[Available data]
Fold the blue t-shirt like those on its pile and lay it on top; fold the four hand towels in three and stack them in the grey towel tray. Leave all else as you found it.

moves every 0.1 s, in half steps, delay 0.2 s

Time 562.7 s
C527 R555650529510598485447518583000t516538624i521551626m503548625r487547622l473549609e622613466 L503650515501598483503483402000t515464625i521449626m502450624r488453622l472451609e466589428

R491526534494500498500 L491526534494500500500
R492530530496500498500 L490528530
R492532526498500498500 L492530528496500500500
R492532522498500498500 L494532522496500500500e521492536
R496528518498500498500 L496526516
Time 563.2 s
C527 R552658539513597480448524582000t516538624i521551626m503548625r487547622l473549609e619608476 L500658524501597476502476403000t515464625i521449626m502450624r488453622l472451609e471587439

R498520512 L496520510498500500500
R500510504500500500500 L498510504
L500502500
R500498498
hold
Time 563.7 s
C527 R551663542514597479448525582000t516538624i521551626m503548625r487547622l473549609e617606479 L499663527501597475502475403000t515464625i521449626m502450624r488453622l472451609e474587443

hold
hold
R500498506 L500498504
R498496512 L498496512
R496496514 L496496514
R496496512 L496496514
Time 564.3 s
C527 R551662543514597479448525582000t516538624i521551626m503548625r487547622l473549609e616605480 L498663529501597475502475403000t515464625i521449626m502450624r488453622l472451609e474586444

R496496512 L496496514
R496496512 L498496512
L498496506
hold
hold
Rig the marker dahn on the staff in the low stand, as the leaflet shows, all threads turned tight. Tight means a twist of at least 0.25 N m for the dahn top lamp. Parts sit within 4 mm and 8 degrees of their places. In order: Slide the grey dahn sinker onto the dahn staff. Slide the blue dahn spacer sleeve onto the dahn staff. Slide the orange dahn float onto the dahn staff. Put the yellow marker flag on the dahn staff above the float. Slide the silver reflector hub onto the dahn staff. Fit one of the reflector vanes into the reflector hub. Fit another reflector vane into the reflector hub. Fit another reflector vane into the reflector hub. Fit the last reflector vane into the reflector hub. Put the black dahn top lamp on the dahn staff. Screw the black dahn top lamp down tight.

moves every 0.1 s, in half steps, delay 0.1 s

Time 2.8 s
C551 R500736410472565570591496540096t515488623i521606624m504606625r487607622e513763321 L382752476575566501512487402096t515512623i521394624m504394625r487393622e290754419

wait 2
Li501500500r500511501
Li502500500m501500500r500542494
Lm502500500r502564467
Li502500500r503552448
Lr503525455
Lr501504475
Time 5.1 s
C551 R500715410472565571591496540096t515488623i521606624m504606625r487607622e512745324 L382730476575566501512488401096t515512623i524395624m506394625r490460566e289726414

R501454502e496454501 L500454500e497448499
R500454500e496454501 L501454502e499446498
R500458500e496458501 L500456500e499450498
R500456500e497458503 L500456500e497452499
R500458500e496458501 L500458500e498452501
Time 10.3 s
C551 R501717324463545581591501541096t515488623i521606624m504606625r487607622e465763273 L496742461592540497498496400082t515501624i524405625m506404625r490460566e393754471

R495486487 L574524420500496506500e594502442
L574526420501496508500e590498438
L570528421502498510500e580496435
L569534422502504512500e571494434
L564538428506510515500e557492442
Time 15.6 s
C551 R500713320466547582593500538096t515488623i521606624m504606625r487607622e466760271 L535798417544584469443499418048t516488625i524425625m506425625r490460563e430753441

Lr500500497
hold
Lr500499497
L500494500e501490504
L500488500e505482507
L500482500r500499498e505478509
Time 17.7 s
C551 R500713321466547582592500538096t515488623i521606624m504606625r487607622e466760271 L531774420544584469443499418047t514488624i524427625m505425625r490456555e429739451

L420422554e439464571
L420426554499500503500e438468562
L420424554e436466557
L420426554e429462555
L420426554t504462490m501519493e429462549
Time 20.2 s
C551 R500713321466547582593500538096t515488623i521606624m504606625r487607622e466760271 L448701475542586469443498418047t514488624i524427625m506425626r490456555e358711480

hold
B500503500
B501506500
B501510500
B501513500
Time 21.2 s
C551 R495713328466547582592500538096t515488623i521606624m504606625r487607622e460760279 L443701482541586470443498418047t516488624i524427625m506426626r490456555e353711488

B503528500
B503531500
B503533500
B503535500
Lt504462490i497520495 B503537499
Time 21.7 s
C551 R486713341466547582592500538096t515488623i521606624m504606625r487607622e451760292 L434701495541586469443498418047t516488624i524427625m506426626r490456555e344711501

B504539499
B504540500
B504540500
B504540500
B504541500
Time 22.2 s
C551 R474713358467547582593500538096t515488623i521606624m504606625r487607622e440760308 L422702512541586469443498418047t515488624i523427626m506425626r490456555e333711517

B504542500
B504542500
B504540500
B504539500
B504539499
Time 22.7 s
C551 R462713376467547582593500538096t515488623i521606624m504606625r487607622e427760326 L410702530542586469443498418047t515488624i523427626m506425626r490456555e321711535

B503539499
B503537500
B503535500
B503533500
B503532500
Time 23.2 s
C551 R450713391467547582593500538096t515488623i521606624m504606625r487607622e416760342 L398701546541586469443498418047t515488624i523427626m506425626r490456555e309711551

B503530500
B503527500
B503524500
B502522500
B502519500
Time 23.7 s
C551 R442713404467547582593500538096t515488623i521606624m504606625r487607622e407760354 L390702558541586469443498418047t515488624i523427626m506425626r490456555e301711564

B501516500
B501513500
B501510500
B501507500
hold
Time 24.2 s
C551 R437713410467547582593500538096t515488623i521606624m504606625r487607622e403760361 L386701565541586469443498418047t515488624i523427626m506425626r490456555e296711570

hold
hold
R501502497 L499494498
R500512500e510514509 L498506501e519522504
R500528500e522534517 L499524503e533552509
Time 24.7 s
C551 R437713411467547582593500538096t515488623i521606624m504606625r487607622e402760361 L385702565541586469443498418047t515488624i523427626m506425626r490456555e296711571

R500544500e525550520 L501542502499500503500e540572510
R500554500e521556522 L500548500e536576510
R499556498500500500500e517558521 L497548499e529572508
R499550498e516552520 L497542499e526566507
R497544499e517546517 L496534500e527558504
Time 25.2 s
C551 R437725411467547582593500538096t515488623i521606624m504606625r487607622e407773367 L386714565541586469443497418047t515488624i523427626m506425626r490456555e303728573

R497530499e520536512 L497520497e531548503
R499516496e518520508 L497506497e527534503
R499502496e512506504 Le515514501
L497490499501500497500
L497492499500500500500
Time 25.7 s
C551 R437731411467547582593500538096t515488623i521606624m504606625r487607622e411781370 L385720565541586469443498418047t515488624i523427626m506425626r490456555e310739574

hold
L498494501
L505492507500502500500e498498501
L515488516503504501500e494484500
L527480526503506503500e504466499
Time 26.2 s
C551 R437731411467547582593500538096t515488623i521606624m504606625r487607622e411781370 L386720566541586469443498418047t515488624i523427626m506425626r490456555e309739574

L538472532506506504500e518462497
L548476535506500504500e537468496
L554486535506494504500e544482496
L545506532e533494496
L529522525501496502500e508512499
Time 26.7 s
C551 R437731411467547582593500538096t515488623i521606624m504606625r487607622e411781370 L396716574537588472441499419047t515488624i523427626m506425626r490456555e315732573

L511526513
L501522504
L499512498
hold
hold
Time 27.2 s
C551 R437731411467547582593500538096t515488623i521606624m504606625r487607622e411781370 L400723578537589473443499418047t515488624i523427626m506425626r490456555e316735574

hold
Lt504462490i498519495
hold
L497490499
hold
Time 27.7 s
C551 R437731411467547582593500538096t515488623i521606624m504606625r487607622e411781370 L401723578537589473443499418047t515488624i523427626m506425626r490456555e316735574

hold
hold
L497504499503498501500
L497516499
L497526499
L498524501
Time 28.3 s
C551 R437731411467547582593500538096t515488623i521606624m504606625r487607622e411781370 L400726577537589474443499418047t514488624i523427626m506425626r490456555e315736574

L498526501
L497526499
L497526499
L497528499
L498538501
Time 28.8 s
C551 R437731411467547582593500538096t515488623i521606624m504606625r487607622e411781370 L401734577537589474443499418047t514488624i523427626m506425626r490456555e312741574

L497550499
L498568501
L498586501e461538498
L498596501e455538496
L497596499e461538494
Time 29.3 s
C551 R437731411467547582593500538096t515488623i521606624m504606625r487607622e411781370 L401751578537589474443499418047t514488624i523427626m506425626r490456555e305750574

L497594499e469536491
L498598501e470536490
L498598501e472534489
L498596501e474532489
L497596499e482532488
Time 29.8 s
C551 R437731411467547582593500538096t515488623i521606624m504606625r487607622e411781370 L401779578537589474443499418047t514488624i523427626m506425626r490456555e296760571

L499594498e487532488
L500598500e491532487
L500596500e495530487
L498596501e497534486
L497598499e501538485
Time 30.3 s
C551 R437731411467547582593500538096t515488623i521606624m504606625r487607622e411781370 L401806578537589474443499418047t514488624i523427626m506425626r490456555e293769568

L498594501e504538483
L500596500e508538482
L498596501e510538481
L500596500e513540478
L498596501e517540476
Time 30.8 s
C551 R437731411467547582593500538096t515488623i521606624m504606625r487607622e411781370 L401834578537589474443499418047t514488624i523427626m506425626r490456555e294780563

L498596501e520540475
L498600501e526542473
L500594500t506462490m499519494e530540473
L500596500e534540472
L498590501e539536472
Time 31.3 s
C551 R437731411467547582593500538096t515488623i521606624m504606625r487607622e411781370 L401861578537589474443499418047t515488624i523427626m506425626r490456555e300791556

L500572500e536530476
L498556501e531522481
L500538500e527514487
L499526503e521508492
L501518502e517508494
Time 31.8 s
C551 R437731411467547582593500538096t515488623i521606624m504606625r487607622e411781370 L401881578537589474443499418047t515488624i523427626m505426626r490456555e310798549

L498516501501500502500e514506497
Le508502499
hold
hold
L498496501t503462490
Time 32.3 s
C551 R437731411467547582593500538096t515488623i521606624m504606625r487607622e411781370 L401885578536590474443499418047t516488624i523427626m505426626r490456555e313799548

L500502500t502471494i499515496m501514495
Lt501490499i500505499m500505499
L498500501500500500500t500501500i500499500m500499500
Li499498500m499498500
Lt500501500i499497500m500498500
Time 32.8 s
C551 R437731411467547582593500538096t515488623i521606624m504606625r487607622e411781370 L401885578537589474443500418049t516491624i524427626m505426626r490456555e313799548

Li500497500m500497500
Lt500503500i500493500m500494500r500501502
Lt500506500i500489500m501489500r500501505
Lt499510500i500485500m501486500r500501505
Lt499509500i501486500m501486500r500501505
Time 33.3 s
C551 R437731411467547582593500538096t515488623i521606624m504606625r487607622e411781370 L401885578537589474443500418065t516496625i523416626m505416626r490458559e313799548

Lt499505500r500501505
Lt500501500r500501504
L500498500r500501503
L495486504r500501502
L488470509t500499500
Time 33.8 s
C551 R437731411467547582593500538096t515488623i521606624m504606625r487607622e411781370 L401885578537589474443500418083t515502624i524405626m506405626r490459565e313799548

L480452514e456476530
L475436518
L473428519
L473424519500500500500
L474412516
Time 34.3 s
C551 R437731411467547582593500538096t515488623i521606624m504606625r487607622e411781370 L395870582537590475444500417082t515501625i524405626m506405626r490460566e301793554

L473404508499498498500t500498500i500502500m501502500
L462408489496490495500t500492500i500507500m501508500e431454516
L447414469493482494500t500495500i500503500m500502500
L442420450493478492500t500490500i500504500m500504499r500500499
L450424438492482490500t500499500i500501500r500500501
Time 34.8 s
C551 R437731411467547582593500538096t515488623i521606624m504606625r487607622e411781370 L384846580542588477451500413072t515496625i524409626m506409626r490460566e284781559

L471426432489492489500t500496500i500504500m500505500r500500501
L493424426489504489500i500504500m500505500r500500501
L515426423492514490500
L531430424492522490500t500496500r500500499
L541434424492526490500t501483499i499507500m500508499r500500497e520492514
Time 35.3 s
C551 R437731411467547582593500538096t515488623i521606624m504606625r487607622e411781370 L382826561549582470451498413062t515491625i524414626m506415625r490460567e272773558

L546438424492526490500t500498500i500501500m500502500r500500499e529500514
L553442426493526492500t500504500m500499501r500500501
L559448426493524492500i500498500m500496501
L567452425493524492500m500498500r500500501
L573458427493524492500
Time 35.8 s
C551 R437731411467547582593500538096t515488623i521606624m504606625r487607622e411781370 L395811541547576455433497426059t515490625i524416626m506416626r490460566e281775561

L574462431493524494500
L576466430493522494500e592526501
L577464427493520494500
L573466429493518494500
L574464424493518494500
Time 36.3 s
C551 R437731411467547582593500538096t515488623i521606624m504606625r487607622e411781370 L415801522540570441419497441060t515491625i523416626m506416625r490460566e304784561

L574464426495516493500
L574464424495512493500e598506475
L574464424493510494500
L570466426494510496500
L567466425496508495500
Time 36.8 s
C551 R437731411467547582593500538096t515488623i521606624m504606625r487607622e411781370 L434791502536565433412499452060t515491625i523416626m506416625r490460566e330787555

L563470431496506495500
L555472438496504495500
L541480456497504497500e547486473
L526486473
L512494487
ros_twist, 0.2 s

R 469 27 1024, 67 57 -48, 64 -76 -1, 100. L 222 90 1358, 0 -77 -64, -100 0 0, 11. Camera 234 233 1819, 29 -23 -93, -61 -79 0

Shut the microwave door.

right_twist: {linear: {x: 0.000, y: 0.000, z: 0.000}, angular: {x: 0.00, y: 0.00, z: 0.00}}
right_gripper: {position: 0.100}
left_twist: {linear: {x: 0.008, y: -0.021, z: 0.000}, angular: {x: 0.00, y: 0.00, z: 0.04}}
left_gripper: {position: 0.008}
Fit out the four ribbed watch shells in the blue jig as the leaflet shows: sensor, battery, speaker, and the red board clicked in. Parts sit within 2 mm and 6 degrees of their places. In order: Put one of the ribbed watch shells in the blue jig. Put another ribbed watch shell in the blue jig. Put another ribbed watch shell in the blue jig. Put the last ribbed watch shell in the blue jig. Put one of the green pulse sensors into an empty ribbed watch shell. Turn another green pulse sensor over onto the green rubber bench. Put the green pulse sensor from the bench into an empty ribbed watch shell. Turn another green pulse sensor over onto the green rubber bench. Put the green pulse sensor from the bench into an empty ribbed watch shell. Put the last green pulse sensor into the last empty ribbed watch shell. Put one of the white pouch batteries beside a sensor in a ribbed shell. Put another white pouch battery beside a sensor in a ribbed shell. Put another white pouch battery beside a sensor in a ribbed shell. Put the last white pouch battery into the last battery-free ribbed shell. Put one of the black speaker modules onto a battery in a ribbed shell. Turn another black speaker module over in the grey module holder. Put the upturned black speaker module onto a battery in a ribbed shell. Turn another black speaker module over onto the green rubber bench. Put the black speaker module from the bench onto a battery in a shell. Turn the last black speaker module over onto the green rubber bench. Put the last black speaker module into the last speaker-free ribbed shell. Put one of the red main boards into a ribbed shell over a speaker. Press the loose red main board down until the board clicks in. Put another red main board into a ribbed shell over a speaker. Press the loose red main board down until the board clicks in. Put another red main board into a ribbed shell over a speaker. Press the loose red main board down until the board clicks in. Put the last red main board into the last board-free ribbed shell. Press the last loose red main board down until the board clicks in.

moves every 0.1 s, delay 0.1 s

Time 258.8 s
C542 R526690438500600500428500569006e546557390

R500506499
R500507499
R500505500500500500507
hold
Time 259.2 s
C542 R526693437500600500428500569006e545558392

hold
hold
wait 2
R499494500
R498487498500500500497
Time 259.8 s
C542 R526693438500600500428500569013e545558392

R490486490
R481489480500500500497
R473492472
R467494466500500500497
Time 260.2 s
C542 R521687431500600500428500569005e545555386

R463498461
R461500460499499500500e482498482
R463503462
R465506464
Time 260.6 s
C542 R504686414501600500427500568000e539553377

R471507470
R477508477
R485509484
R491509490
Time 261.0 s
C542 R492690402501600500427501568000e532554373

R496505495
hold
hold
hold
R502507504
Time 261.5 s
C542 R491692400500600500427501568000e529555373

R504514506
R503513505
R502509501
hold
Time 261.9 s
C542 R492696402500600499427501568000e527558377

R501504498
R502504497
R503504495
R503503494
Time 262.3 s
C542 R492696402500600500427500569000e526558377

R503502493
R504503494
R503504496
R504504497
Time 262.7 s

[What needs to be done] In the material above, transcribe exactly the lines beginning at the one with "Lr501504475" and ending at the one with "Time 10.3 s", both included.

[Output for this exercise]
Lr501504475
Time 5.1 s
C551 R500715410472565571591496540096t515488623i521606624m504606625r487607622e512745324 L382730476575566501512488401096t515512623i524395624m506394625r490460566e289726414

R501454502e496454501 L500454500e497448499
R500454500e496454501 L501454502e499446498
R500458500e496458501 L500456500e499450498
R500456500e497458503 L500456500e497452499
R500458500e496458501 L500458500e498452501
Time 10.3 s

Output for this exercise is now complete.